Sometimes dnsreport shows this fail: A timeout occurred getting the NS records from your nameservers! None of your nameservers responded fast enough. They are probably down or unreachable. I can't continue since your nameservers aren't responding. If you have a Watchguard Firebox, it's due to a bug in their DNS Proxy, which must be disabled (31 Jul 2006 UPDATE: several years after being informed of this, there is a rumor that there is a fix that allows the Watchguard DNS proxy to work).
I have told my registrar that ns1 and ns2 are my nameservers. Code: % whois.rotld.ro : % % Rights restricted by copyright. % % Specifically, this data MAY ONLY be used for Internet operational % purposes. It may not be used for targeted advertising or any % other purpose. % % Este INTERZISA folosirea datelor de pe acest server in oricare % alt scop decat operarea retelei. In special este INTERZISA % folosirea lor in scopuri publicitare. % domain-name: eccompany.ro ... nameserver: ns1.eccompany.ro 86.122.193.38 nameserver: ns2.eccompany.ro 86.122.193.38
The ports were already forwarded. Code: Scanning ecserver (86.122.193.38) [1 port] Discovered open port 53/tcp on 86.122.193.38 Completed SYN Stealth Scan at 16:27, 0.03s elapsed (1 total ports) Host ecserver (86.122.193.38) appears to be up ... good. Interesting ports on ecserver (86.122.193.38): PORT STATE SERVICE 53/tcp open domain Code: Scanning ecserver (86.122.193.38) [1 port] Completed UDP Scan at 16:26, 0.23s elapsed (1 total ports) Host ecserver (86.122.193.38) appears to be up ... good. Interesting ports on ecserver (86.122.193.38): PORT STATE SERVICE 53/udp open|filtered domain
I ran dnswalk on my domain and these are the results Code: server:~/dns_debug# ./dnswalk eccompany.ro. Checking eccompany.ro. BAD: SOA record not found for eccompany.ro. BAD: eccompany.ro. has NO authoritative nameservers! BAD: All zone transfer attempts of eccompany.ro. failed!

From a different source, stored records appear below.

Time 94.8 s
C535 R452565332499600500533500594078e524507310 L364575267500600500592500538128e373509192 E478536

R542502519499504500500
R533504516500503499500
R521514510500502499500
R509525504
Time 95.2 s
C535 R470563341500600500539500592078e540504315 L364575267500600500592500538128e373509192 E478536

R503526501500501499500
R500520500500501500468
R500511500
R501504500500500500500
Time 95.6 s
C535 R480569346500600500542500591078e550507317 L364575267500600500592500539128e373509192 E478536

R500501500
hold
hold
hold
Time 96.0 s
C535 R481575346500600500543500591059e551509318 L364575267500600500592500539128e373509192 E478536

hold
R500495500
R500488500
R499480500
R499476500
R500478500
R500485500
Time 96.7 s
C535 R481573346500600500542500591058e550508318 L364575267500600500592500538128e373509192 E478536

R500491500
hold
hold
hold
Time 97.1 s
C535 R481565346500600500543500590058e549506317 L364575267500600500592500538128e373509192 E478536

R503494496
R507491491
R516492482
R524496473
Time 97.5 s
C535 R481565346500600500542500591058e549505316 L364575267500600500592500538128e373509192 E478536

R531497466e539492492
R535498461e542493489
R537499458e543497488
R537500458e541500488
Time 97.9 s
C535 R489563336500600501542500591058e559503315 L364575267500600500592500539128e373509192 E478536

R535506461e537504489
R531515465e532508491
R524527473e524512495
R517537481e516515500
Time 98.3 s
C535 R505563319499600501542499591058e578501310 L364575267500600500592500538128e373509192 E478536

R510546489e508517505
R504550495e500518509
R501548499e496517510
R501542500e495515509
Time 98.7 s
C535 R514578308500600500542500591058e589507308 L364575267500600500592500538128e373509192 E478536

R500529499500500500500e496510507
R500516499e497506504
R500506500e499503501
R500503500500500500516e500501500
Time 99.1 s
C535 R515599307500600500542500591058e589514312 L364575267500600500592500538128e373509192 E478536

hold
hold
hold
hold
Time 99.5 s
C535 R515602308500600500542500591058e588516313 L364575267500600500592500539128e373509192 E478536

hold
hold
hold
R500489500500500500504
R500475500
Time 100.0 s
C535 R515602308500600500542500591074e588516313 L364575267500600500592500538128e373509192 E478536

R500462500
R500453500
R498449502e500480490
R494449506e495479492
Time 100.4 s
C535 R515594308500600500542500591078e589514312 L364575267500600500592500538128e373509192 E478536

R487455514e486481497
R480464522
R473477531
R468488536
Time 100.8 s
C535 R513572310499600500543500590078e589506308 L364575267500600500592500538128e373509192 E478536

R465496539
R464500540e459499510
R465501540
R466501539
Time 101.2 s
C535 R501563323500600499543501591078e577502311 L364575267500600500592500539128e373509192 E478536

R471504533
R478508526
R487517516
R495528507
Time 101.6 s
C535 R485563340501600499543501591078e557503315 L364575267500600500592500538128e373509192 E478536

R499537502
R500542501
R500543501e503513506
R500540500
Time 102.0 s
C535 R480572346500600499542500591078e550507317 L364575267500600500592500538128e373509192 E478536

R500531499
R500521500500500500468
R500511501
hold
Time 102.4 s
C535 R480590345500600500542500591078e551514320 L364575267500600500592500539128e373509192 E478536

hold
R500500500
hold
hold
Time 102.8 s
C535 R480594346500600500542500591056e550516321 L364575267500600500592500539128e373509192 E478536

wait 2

How can i set "authorative" nameservers ?
Do you think this is the cause of the problem ? Something weird is also going on: when i do dig using localhost (the nameserver) i get no answer part of the message but when i use ns-ro.ripe.net i get answer + authority Code: server:/home/admispconfig/ispconfig/web/multidoc/edit# dig @localhost eccompany.ro ; <<>> DiG 9.3.4 <<>> @localhost eccompany.ro ; (1 server found) ;; global options: printcmd ;; Got answer: ;; ->>HEADER<<- opcode: QUERY, status: SERVFAIL, id: 41790 ;; flags: qr rd ra; QUERY: 1, ANSWER: 0, AUTHORITY: 0, ADDITIONAL: 0 ;; QUESTION SECTION: ;eccompany.ro. IN A ;; Query time: 6 msec ;; SERVER: 127.0.0.1#53(127.0.0.1) ;; WHEN: Tue Jun 12 09:16:18 2007 ;; MSG SIZE rcvd: 30 Code: server:/home/admispconfig/ispconfig/web/multidoc/edit# dig @ns-ro.ripe.net eccompany.ro ; <<>> DiG 9.3.4 <<>> @ns-ro.ripe.net eccompany.ro ; (1 server found) ;; global options: printcmd ;; Got answer: ;; ->>HEADER<<- opcode: QUERY, status: NOERROR, id: 31348 ;; flags: qr rd; QUERY: 1, ANSWER: 0, AUTHORITY: 2, ADDITIONAL: 2 ;; QUESTION SECTION: ;eccompany.ro. IN A ;; AUTHORITY SECTION: eccompany.ro. 86400 IN NS ns2.eccompany.ro. eccompany.ro. 86400 IN NS ns1.eccompany.ro. ;; ADDITIONAL SECTION: ns1.eccompany.ro. 86400 IN A 86.122.193.38 ns2.eccompany.ro. 86400 IN A 86.122.193.38 ;; Query time: 49 msec ;; SERVER: 193.0.12.181#53(193.0.12.181) ;; WHEN: Tue Jun 12 09:16:43 2007 ;; MSG SIZE rcvd: 98 It looks like my nameservers aren't answering properly.
Have you created a glue record for ns1.eccompany.ro and ns2.eccompany.ro? http://en.wikipedia.org/wiki/Dns#Circular_dependencies_and_glue_records
A glue record means that i need to specify the ip of the nameserver not only the name ? Example ns1.eccompany.ro 86.122.193.38 I did that at my registrar. Here's how the whois at the registrar looks like Code: domain-name: eccompany.ro description: Sc. Euroconsulting Srl description: Panduri, nr 100 description: Tg jiu description: Postal Code: 1400 description: Country: RO description: Phone: +0353805925 description: Fax: +0353805925 description: E-mail: [email protected] description: Registration/ID Number: j18/105/2005 description: Fiscal Code: RO17219332 admin-contact: AA930-ROTLD technical-contact: AA930-ROTLD zone-contact: AA930-ROTLD billing-contact: AA930-ROTLD nameserver: ns1.eccompany.ro 86.122.193.38 nameserver: ns2.eccompany.ro 86.122.193.38 info: Object maintained by ROTLD (.ro) registry notify: [email protected] object-maintained-by: ROTLD-MNT updated: [email protected] 20070529 updated: [email protected] 20070607 source: ROTLD application-date: 20070520 domain-status: active registration-date: 20070529
I fixed it like this: reinstalled linux, followed your debian etch tutorial (without ispconfig). I did not install ispconfig and did the configurations by hand and everything works like a charm. Thanks for all your help
Any idea why ISPconfig could be breaking it? I'm trying to do the same and I want to use ISPconfig and getting similar DNS issue.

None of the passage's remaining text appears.